Ham radio operators and shortwave listeners alike made contact with the station with the specially assigned call sign, W9H. Numerous respondents recalled the days of yesteryear when the station’s signals carried programs in multiple languages.

“HCJB has a long history of proclaiming the gospel,” one caller said. “It’s the first shortwave station I heard.”

Radio Station HCJB Global’s Latin America Region ended broadcasts from the shortwave transmission facility in Pifo, Ecuador, in November 2009 after 58 years. The mission’s German World Office, however, continues to oversee some shortwave broadcasts from South America in collaboration with the Ecuador-based partner ministry Vozandes Media.

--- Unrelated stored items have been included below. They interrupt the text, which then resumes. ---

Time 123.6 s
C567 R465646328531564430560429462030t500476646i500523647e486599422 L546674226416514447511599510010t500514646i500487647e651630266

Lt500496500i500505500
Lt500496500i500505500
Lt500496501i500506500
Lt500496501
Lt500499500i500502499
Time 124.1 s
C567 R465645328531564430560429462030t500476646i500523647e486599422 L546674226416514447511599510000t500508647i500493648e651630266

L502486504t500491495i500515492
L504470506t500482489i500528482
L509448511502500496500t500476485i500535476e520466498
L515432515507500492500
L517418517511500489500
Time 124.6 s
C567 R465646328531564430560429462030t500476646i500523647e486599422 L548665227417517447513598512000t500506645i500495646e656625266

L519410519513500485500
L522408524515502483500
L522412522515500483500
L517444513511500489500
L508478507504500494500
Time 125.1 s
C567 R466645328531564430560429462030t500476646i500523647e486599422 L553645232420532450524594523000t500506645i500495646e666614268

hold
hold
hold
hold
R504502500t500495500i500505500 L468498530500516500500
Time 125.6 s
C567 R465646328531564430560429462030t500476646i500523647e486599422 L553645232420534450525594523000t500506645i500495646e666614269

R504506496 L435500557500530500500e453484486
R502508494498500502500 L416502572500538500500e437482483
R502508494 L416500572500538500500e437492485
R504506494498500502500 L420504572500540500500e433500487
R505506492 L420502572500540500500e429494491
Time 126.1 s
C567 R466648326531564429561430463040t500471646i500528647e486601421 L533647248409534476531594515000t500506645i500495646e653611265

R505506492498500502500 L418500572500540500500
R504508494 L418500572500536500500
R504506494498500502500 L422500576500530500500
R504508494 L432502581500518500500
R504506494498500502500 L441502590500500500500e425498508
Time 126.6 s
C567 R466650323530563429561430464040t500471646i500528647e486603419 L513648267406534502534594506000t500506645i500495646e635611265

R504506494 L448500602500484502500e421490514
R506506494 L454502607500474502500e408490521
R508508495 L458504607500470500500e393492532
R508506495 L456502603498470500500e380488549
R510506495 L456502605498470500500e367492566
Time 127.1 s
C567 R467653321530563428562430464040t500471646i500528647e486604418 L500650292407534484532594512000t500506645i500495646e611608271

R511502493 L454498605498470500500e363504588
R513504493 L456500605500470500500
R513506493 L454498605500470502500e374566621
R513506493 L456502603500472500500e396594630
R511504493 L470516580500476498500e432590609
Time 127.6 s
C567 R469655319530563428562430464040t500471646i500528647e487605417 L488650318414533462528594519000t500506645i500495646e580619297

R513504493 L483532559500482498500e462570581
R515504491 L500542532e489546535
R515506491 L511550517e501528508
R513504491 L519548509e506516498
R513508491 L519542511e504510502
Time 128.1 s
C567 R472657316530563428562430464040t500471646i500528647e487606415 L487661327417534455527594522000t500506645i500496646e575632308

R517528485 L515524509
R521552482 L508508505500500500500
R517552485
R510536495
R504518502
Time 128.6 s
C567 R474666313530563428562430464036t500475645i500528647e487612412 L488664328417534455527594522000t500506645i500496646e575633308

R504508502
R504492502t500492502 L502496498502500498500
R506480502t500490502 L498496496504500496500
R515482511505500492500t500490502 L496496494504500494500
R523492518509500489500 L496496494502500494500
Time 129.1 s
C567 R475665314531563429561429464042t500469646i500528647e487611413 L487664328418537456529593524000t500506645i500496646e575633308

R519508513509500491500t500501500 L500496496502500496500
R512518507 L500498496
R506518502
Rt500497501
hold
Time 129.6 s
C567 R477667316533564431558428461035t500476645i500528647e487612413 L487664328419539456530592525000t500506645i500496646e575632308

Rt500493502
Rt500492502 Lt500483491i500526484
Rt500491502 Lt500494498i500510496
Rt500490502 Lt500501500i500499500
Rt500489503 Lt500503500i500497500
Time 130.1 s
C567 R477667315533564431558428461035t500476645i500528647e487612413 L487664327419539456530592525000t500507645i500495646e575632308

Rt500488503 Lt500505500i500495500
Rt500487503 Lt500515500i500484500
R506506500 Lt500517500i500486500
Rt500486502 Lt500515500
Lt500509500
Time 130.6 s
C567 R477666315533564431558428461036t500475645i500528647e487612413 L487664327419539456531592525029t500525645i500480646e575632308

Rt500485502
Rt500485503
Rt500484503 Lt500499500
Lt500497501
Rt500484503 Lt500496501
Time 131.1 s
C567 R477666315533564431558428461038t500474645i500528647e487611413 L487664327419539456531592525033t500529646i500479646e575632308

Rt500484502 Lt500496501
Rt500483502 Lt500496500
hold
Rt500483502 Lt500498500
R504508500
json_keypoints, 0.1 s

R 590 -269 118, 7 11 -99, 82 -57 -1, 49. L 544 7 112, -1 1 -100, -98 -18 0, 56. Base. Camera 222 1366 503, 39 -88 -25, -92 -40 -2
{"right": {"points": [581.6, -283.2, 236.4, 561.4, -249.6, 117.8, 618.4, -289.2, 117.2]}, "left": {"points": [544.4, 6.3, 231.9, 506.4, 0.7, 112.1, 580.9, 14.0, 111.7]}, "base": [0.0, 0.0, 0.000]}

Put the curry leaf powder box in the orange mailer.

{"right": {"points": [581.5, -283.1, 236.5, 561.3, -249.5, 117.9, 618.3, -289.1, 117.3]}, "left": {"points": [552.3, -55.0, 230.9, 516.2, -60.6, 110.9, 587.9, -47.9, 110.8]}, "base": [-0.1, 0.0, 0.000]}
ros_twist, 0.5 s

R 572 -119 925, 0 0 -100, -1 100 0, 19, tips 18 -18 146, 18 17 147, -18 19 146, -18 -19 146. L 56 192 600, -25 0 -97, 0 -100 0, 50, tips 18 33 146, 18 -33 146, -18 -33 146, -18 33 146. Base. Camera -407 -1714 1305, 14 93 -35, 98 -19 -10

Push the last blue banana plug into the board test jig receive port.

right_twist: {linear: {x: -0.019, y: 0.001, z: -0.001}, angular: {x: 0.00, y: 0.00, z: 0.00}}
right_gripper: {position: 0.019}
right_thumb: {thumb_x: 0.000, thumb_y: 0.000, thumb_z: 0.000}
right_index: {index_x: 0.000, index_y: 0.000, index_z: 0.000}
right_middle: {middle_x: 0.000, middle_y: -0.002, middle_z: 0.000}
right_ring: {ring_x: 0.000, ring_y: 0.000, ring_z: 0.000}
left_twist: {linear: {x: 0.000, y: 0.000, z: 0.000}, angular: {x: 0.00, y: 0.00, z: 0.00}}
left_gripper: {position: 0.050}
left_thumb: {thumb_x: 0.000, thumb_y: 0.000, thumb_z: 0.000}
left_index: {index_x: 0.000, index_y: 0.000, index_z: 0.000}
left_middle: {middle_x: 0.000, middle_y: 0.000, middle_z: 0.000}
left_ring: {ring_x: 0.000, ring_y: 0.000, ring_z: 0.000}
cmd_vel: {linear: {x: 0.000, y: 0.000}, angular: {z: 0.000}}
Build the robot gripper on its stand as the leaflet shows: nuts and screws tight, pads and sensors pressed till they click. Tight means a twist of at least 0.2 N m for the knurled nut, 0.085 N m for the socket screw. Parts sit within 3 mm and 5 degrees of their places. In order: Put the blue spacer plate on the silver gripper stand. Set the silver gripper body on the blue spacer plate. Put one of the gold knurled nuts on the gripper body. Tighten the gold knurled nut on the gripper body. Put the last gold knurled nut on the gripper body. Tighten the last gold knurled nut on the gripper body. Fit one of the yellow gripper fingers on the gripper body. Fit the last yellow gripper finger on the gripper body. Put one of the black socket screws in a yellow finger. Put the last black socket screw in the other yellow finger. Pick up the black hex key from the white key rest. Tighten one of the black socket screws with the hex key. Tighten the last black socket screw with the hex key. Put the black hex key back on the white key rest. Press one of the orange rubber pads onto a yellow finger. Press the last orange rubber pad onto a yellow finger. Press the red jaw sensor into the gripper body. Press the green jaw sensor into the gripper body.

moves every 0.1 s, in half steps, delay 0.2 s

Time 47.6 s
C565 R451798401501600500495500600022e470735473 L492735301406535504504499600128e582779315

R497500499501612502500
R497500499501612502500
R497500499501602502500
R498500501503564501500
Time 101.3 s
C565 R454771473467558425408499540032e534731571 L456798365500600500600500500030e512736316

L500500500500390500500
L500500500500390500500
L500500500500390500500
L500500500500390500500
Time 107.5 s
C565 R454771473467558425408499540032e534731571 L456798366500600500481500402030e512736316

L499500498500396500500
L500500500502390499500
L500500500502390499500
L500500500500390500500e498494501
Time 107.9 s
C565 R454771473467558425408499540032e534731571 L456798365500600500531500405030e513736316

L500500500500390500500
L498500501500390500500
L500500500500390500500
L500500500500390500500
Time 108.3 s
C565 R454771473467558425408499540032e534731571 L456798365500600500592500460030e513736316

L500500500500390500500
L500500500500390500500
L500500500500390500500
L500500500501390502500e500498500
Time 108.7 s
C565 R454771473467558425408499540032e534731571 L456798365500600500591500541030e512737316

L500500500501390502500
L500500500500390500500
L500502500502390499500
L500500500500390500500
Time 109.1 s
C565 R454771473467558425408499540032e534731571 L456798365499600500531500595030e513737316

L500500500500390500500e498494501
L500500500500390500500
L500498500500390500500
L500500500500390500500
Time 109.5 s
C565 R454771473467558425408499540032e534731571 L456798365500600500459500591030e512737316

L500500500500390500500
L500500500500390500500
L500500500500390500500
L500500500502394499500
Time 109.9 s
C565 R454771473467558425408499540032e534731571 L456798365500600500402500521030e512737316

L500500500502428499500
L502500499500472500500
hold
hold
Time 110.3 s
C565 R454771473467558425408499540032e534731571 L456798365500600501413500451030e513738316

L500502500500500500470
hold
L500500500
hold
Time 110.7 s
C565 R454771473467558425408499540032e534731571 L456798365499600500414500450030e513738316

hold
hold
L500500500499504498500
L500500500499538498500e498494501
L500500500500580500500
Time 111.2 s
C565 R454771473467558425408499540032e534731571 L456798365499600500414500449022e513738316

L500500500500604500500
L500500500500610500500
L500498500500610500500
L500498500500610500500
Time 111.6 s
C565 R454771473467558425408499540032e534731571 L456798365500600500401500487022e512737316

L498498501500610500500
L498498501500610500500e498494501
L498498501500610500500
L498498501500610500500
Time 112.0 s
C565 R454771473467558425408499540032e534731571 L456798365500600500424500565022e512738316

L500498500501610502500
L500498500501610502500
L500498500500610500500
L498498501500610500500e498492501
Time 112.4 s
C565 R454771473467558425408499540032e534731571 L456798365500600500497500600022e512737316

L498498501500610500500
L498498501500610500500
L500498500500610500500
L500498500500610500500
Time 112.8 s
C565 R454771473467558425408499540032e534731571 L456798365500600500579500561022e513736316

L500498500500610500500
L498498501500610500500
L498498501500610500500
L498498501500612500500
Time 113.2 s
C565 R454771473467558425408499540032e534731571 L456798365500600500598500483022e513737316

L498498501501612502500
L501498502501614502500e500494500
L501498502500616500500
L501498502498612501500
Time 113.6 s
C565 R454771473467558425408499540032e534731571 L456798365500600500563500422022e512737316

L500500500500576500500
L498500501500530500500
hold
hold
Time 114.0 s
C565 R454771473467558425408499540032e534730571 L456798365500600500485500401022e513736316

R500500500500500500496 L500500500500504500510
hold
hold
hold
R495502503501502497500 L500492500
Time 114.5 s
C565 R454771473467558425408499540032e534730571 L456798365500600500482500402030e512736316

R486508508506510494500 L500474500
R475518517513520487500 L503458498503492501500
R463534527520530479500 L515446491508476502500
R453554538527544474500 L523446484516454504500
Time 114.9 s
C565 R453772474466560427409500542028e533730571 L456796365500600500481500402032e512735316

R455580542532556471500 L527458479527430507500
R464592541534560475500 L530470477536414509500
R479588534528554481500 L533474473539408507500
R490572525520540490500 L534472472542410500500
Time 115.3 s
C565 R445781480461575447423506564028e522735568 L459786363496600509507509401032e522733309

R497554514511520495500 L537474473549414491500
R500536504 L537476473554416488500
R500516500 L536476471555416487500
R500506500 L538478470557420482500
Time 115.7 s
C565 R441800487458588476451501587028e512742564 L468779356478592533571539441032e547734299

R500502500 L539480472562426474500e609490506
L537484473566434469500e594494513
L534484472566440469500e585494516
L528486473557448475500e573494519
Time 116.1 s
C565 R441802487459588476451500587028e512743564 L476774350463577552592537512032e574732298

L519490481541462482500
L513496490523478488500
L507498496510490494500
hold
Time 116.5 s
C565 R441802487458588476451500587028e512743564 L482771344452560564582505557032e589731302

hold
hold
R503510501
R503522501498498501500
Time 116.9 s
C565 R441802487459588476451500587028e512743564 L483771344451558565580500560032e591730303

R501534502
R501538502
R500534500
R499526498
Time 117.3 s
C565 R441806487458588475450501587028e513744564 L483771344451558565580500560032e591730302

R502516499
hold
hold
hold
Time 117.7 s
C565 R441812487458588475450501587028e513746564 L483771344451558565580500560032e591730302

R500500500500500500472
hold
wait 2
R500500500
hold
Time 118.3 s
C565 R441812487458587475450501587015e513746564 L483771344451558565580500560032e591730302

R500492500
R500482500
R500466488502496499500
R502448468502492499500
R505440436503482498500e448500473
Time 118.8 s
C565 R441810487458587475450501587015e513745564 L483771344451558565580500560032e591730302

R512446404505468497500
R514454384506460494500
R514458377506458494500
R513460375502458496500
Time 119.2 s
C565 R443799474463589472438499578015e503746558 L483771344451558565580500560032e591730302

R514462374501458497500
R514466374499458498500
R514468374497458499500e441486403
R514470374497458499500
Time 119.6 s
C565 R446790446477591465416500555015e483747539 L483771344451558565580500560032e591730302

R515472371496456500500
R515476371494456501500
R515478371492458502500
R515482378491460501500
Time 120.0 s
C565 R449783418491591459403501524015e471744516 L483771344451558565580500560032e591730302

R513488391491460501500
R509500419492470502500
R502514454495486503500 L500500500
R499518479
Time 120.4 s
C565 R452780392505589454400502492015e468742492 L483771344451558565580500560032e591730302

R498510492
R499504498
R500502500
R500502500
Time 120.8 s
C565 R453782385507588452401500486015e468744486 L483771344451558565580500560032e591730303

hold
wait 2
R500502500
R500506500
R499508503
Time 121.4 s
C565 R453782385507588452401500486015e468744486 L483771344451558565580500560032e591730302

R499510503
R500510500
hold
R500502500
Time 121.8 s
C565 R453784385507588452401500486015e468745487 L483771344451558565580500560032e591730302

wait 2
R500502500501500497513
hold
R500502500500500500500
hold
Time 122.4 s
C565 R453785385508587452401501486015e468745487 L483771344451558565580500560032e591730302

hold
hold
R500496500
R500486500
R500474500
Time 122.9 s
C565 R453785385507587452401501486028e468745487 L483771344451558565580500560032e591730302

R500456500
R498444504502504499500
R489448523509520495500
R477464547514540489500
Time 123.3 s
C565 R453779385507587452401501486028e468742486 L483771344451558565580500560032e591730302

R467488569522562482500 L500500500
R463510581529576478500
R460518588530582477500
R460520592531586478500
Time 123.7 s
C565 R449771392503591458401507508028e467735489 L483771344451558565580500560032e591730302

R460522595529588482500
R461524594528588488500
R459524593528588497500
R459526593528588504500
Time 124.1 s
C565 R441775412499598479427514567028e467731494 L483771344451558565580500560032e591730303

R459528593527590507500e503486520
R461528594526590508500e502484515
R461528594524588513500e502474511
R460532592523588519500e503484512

Meanwhile, the mission’s Australian World Office has been using shortwave since 2002 to broadcast from Kununurra, primarily in Asian languages, but it’s also licensed to broadcast to the South Pacific, Australia and New Zealand.

“HCJB broadcasts the news the world really needs,” said one caller. “Listening to HCJB sparked my love for shortwave radio 42 years ago.”

Another longtime fan called in and said, “I’m 69 years old—listened 60 years ago to the Caribbean Call program.”

QSL card from HCJB "The Voice of the Andes"

Some DXers (long-distance listeners who make a hobby of hearing faraway shortwave stations) tuned in for an exotic “catch” while others cared more about the program content. One wrote, “I was a regular listener to the DX Party Line program. I have a QSL card from February 1976 signed by Sam Rowley.”

Another said, “I remember well the story of Clarence Moore and the cubical quad antenna.”

One person shared the story of listening as a young lad to the program, Morning in the
Mountains, with his mother each day. His mother had a serious illness at the time, and the program brought great comfort, encouragement and blessing to her and the family.

“HCJB was my old friend,” said yet another caller who took part in the event which looked both at the past and the future. It was conceived to celebrate the Technology Center’s founding 25 years ago and the 80th anniversary of the mission agency’s first broadcasts from Radio Station HCJB in Quito, Ecuador, on Christmas Day, 1931.

The purpose of the event in Elkhart was to help the mission reconnect with listeners and get acquainted with others less familiar with the ministry. In addition to getting the special QSL card, callers received a brochure about HCJB Global’s present ministries.